How sad to see my local MP Andrew Murrison, setting himself up as a latter-day witchfinder general as part of the Conservative Party’s phoney war on woke. Mr Murrison has launched a parliamentary group on the National Trust in response to “the intense interest its recent activities have provoked throughout the country”. This intense interest seems to be mainly confined to the pages of newspapers whose readers pine for the days when the sun never set on the British Empire. Mr Murrison is deeply affronted by the Trust’s acknowledgment that many of its great houses were built from the proceeds of slavery (not to mention child labour and mass exploitation of British working people). At the heart of his campaign is his repeated claim that the Trust has besmirched the name of Winston Churchill. I’ve searched in vain for the evidence to support this assertion. There is none. It is a smear invented to grab headlines and rally public support. For Mr Murrison and his pals the Tory version of history must be defended at all costs - regardless of the truth.

Simon Moon Mere

“Call a thing immoral or ugly, soul-destroying or a degradation of man, a peril to the peace of the world or to the well-being of future generations; as long as you have not shown it to be ‘uneconomic’ you have not really questioned its right to exist, grow, and prosper.” These are the words of Dr EF Schumacher, for many years Chief Economic Advisor to the National Coal Board, in 1973 book Small is Beautiful: a Study of Economics as If People Mattered. Schumacher was an economist of a very different cast to those for whom the bottom line in the accounts is all that matters. As the quotation shows, he saw the importance of criteria other than the simple question: “Does it make a profit?” And despite the initial cost of the expansion of Bristol Airport and the massive investment in HS2, what has swayed the argument is the advice of tunnel-visioned economists that there will be profits in the long run - however long that might be. And along with this outdated accounting system is the mythical belief that the further and faster we travel, the better off we will be. Unfortunately, economists and economically-educated politicians have continued to operate their levers and push their buttons in the belief that there are no limits and that their formulae will deal with any future resource shortages by correspondingly increased prices which in turn will fund the increasingly expensive costs of extracting raw materials from the earth’s crust. I get the distinct impression that it’s not working...

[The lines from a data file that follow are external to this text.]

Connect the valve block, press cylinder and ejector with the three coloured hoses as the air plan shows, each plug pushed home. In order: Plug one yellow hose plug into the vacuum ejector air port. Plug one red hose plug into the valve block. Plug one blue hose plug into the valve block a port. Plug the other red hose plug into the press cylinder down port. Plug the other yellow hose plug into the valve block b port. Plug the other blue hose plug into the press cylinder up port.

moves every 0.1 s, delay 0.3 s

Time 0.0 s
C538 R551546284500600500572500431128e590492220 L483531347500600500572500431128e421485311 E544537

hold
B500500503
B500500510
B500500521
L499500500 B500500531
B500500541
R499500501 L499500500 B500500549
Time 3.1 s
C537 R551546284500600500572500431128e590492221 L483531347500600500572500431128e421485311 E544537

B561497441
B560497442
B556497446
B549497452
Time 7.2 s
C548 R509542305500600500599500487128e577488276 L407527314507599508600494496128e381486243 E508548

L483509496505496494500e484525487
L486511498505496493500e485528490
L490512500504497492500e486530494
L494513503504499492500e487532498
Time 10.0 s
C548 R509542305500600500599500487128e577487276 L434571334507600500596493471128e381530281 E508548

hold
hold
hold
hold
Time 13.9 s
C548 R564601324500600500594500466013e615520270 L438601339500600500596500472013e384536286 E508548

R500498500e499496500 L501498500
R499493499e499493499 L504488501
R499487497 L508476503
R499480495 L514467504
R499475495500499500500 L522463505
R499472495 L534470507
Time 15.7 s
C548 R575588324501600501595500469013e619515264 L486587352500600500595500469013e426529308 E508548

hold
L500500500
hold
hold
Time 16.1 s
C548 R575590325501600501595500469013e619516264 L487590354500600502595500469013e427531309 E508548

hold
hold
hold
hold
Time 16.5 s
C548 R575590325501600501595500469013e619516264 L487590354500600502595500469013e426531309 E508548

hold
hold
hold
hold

Colin Marsh, Revd Gillingham

Regarding story about Rev William Mortimer. [For Whom the bell tolls, NBV, December 10.] My father Mr Patrick Cox is 82 and lives in Blandford. He was shocked and surprised to see your story about Rev Mortimer. At the time of the accident he was 17 years old and working at Okeford Dairy. He clearly remembers the day and was personally involved. He remembers hearing the church-bell ring once while he was working. Shortly after this two of the school children came to the dairy and said there had been an accident. My father and a co-worker went to the belfry not knowing fully what to expect. They found Rev Mortimer lying on the floor and had to carry him down from the belfry and into the main church. He remembers the day as if it was yesterday and is still affected by it.